Stop piling on when the build breaks: Build checkin policy for Continuous Integration in Orcas

Last fall, Clark Sell wrote a blog post called Stop, the build is broken!! that introduced a checkin policy that reported errors when the build was broken.  If you are using continuous integration where every checkin starts a build, you want folks to stop and fix build breaks when they occur, rather than pile on more checkins and perhaps make the problem worse (or at least harder to sort out).

Since we’ve added support for continuous integration in Team Build for Orcas (screencasts, demo), we thought that it was a really great idea, and we’ve added a simple checkin policy in Orcas Team Build that does this (it will be in beta 1, but it is not in the March Orcas CTP).  It works differently than his does (he had was constrained to what v1 had to offer), and it only works with Orcas clients (not with TFS 2005 clients, which would see an error message about not finding the checkin policy).

Here’s what the policy does.

  1. Request from the server a list of build definitions affected by this check in

  2. For each build definition returned where the last build was not “good,” create a checkin policy error message containing the build definition’s name and the user that triggered the build.

If the policy detects a broken CI build, you’ll get a message like the following when you attempt to check in.

The last build of definition WebProjects_SimpleWebService, triggered by user buck, failed.

A “good” build is one where compilation and testing were successful.  If something goes wrong after the test phase, it’s still considered a good build.  This notion of a good build is the same as it was in v1, and it has some shortcomings.  We’re going to refine it and make it more flexible in the release after Orcas.

There’s nothing to configure for this checkin policy, so you aren’t stuck with maintaining a list of build definitions for the checkin policy to monitor.  The first step calls the same code on the server that is used by the continuous integration feature.  Based on the list of pending changes’ server paths involved in the checkin and the workspace mappings for each of the build definitions, the server is able to quickly determine which build definitions are affected by your changes.  It’s all automatic!

See Walkthrough: Customizing Check-in Policies and Notes for how to enable a checkin policy for a team project.

We’re interested in your feedback, so post a comment and let us know what you think.

Low-level details

If you want to see how it works and see a little of the new Orcas Build API, I’ll explain the details of how it works.  If you aren’t interested in the low-level details, feel free to skip this.

Here is all of the code that isn’t just “boilerplate” checkin policy code.

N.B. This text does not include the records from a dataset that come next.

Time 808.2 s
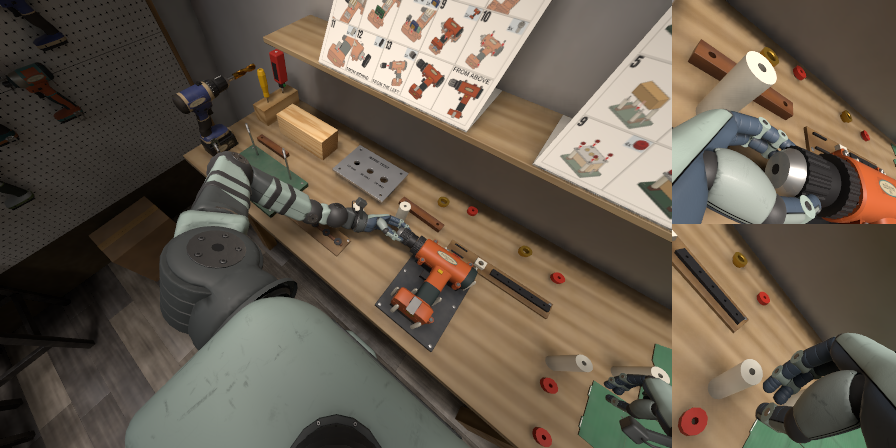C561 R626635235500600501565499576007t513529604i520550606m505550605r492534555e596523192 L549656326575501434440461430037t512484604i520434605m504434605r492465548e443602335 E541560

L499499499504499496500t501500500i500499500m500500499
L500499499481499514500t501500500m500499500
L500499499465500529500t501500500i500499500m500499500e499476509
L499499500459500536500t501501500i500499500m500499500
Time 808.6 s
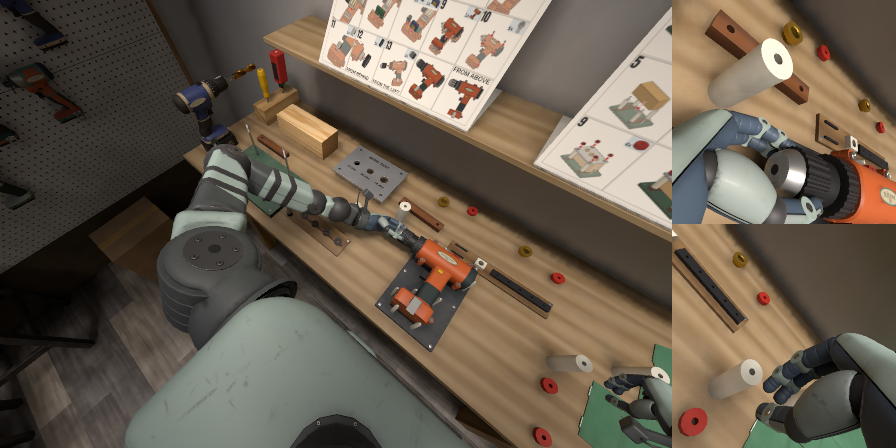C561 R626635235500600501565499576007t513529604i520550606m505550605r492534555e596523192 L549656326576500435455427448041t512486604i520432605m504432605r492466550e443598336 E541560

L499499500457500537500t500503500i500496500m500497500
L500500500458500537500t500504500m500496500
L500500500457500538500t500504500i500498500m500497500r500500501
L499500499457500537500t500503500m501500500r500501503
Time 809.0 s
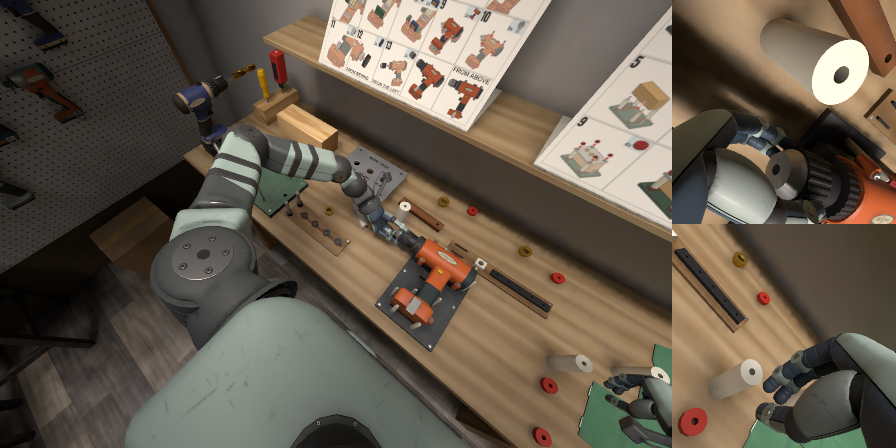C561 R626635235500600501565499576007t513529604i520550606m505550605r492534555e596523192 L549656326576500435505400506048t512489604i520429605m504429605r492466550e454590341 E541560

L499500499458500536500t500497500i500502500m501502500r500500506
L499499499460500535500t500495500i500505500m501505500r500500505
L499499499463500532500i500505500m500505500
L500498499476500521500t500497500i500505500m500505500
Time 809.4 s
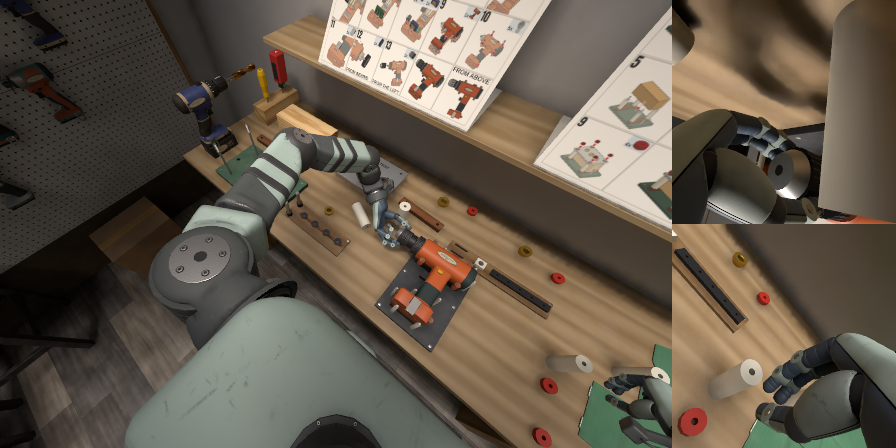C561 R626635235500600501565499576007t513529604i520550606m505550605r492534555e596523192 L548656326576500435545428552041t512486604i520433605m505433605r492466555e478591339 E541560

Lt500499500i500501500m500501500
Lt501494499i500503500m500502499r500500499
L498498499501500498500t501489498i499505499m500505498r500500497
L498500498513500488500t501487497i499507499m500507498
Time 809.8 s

To prevent being called repeatedly in a short time span, it uses a timer to ensure that a minimum of 10 seconds elapse between calls.  There’s nothing special about 10 seconds, and we may even lengthen it to a minute.  The important part is that since this policy makes at least one web service call, it needs to make sure being evaluated often doesn’t cause too many web service calls and present a performance problem.

The first thing that the policy’s Evaluate() method does is get a reference to the central object in the Orcas Team Build API, IBuildServer.  Next it gets the list of pending changes that are going to be checked in.

Then it calls GetAffectedBuildDefinitions(), which does what I described in step 1 earlier.  It’s a new web service method on the Orcas server that determines which build definitions are affected by changes to a list of server paths.  Having the workspace mappings for the build definitions stored in the Orcas database, rather than in the old WorkspaceMapping.xml file, is what makes this and continuous integration efficient and automatic.  Otherwise, you’d have to manually specify what paths affect each build definition, which would be a maintenance headache.

After getting the affected build definitions, it checks to see if the artifact URI for the last build is the same as the artifact URI for the last good build.  If those are set to the same URI, the last build was good.  Otherwise, the most recent build was not a good build.  Here we also check to see whether the build type is a continuous integration build, either every checkin (Individual) or a set of checkins over some time period (Batch).

If we have any broken builds, we need to get the details for the build so that we can report who may have broken the build.  For CI builds where it is building each checkin individually, it is really the person that broke the build (assuming this is the first broken build).  For CI builds where it’s building the checkins from a period of time, such as the last 30 minutes, it might be the person who broke the build or it may not, since more than one person may have checked in.  Regardless, that’s a good person to start with when investigating the broken build.

        public override void Initialize(IPendingCheckin pendingCheckin)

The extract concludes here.